Solo and MoA Benchmarking on multiple tasks

The article presents benchmark results comparing individual models against Mixture-of-Agents (MoA) configurations across six tasks: Bug, Tool, Arch, Clinical, DLQ, and an overall average. The evaluation harness used Hermes Agent v0.18, with scores generated by ChatGPT 5.5 and Claude opus 4.8 based on a rubric weighting Correctness, Completeness, Depth, Actionability, Clarity, and Trust.

The top-ranked configuration was an MoA using Gemma-4-12B-4bit(vLLM), Ornith1.0-35B-Q4_K_M(llama.cpp), and Qwen-3.6-27B-4bit(vLLM) as drafters with Qwen-3.6-27B-4bit(vLLM) as the aggregator, achieving an average score of 86.7.

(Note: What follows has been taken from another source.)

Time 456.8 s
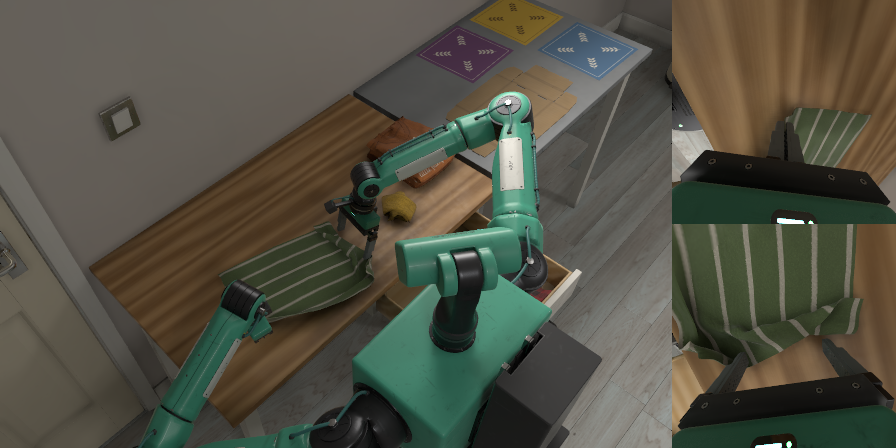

The second-ranked MoA configuration used DeepSeek-v4-Pro (cloud) as the aggregator and scored 85.9 overall.
The highest-performing solo model was Qwen3.6-35B-A3B-Q4_K_M(llama.cpp) at rank 3 with an average of 85.2, followed by Qwen-3.6-27B-4bit(vLLM) at rank 6 with 84.6.

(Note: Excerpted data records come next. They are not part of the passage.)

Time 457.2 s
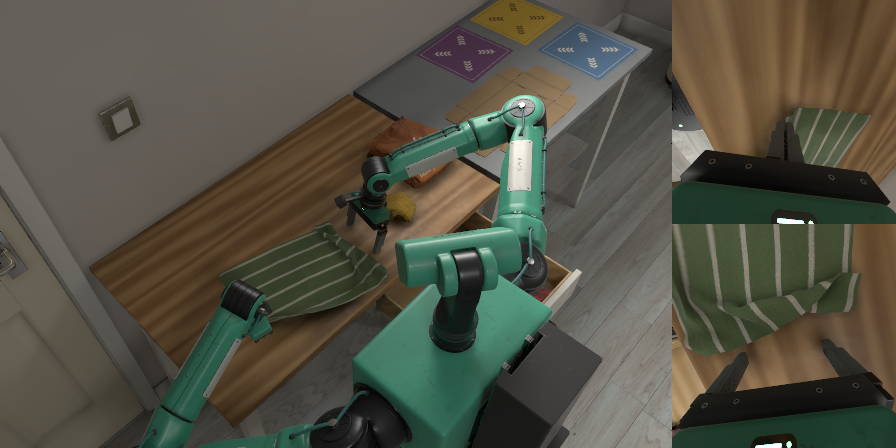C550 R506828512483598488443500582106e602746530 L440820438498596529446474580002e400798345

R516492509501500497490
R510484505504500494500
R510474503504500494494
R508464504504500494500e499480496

Nemotron 2 Cascade Q4_K_M(llama.cpp) performed poorly as a solo model (rank 14, score 5.8) and also yielded low results when used as an aggregator in MoA setups.

The results indicate that specific MoA configurations can outperform individual large models, particularly in tasks requiring high correctness and completeness.